My boyfriend doesn’t do quite the same thing to me, but I have had to set some boundaries with him about similar things. He likes to slap my butt, which occasionally is fun & playful & to some extent I enjoy. But after we first moved in together, he was doing it so often that it got REALLY old. Like, every time I bent over or walked past him he would slap my butt. I got mad at him a few times & told him how much it bothered me. I explained that I generally love him touching me and I don’t mind the butt-slapping as an occasional thing, but that when it’s constant it makes me feel like I have no control or ownership over the integrity of my body and that’s really upsetting.

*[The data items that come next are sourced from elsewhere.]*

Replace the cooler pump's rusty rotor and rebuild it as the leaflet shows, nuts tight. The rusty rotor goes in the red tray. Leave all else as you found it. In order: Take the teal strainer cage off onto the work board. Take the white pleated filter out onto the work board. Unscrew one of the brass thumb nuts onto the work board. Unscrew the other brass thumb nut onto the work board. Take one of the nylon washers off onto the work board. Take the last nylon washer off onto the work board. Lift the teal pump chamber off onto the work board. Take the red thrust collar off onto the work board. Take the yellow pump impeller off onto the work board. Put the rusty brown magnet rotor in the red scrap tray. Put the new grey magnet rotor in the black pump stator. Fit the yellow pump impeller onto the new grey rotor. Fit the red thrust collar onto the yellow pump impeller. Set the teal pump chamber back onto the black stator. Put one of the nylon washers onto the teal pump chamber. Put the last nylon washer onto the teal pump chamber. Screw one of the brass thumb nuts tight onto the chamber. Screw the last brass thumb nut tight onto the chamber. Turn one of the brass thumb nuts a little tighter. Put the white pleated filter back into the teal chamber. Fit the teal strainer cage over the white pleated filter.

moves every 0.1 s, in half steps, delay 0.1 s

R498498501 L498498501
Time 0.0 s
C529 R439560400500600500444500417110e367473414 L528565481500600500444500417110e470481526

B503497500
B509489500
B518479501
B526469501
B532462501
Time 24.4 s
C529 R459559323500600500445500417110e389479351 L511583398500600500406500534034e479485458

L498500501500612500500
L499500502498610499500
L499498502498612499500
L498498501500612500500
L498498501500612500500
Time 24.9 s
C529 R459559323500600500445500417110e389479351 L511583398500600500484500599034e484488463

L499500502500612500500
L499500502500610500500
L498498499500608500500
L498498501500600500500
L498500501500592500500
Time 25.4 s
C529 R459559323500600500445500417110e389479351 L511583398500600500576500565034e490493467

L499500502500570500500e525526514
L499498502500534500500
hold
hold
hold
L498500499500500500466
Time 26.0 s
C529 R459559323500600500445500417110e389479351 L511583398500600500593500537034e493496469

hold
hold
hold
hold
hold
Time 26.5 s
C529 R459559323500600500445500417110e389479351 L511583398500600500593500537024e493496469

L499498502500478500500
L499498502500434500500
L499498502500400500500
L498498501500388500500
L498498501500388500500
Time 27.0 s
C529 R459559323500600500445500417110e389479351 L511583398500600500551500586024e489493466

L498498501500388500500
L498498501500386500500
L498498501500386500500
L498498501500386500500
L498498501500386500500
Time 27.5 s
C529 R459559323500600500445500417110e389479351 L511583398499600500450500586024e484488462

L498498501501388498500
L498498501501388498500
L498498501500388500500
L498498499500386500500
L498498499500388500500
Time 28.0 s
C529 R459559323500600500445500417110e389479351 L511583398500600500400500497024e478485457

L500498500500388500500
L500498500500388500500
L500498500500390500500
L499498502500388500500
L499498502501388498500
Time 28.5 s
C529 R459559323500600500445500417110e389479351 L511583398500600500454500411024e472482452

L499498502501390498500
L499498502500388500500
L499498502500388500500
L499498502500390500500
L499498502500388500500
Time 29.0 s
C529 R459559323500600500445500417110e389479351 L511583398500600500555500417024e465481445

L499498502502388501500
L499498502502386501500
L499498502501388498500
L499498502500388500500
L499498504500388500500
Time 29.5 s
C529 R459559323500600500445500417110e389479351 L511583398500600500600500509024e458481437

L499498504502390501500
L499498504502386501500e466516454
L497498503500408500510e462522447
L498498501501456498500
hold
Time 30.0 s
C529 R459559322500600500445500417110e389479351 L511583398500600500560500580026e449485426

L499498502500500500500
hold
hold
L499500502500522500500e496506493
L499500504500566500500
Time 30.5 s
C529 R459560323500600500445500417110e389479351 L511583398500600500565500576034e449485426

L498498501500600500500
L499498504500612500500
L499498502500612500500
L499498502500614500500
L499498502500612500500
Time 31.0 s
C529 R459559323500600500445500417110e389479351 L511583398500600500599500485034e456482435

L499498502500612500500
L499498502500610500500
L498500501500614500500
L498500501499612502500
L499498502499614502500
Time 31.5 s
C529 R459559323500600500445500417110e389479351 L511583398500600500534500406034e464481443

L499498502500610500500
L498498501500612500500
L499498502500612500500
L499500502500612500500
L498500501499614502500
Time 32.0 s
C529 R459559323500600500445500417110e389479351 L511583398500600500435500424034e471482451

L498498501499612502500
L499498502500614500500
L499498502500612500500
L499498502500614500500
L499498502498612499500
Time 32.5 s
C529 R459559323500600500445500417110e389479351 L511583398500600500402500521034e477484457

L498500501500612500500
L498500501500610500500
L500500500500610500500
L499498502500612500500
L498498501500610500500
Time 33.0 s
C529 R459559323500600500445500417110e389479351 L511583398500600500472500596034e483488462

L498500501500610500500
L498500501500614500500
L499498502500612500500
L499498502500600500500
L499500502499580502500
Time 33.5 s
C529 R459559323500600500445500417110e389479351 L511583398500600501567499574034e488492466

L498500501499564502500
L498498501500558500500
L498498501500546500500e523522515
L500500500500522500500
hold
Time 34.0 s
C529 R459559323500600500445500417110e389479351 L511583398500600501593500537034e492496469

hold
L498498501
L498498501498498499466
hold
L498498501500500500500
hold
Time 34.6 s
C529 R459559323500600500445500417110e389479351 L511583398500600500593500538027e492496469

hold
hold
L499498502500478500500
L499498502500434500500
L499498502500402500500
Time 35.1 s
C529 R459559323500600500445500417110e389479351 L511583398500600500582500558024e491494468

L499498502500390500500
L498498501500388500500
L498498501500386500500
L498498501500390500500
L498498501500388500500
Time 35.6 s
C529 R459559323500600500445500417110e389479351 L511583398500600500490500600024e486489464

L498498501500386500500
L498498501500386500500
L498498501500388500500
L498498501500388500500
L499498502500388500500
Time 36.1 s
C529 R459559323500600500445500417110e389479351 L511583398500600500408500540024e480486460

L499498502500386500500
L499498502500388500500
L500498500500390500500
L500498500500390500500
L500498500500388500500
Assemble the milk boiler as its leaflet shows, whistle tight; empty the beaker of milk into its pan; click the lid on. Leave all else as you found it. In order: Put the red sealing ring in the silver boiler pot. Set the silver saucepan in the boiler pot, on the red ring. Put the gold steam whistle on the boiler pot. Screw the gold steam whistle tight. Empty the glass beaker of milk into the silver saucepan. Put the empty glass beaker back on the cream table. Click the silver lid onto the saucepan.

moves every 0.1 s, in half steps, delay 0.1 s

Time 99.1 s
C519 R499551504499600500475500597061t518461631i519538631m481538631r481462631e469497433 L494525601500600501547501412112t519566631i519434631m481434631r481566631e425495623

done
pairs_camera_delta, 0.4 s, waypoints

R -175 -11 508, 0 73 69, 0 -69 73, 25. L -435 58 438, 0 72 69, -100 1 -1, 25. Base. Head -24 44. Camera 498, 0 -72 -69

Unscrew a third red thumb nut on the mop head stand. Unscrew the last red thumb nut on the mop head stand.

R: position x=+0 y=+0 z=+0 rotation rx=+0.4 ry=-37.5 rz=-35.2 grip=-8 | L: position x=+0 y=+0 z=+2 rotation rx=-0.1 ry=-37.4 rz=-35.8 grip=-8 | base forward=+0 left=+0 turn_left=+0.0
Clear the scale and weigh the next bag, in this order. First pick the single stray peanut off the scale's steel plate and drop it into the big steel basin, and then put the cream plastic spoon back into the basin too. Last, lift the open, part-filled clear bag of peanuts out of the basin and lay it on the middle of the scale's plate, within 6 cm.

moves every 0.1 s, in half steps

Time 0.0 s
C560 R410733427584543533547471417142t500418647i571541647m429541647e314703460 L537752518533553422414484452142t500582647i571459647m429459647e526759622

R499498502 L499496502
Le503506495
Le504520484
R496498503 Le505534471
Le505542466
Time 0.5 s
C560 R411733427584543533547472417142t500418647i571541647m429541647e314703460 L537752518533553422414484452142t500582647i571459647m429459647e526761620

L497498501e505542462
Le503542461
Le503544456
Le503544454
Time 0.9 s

He understood when I explained it that way and has been much better about restricting himself to only doing it on occasion rather than all the time. 

This is a situation where you need to sit him down in a calm moment & have a serious discussion about it unconnected to anything that’s just happened in the moment. It’s one thing to get mad at him right after he’s just done it, but I think when you bring it up in a serious way when he hasn’t just done it then that will really show him how much it bothers you and what a big issue it is. Tell him you need to have ownership over your own body and have control over how & when it is touched, especially in a sexual way. 

Understand also that changing behaviors is a process, and this is probably so habitual for him that it’ll take some time for him to train himself not to do it. Maybe you guys can discuss something he can do instead to replace the behavior, like tell you that he wants you instead, or touch you in a less sexual way that will still show his interest while not feeling like such a violation. And then if he slips up and does it out of habit, you can remind him like, “remember, we agreed you’d do X instead.” But he also needs to be committed to changing himself and trying to police himself as well.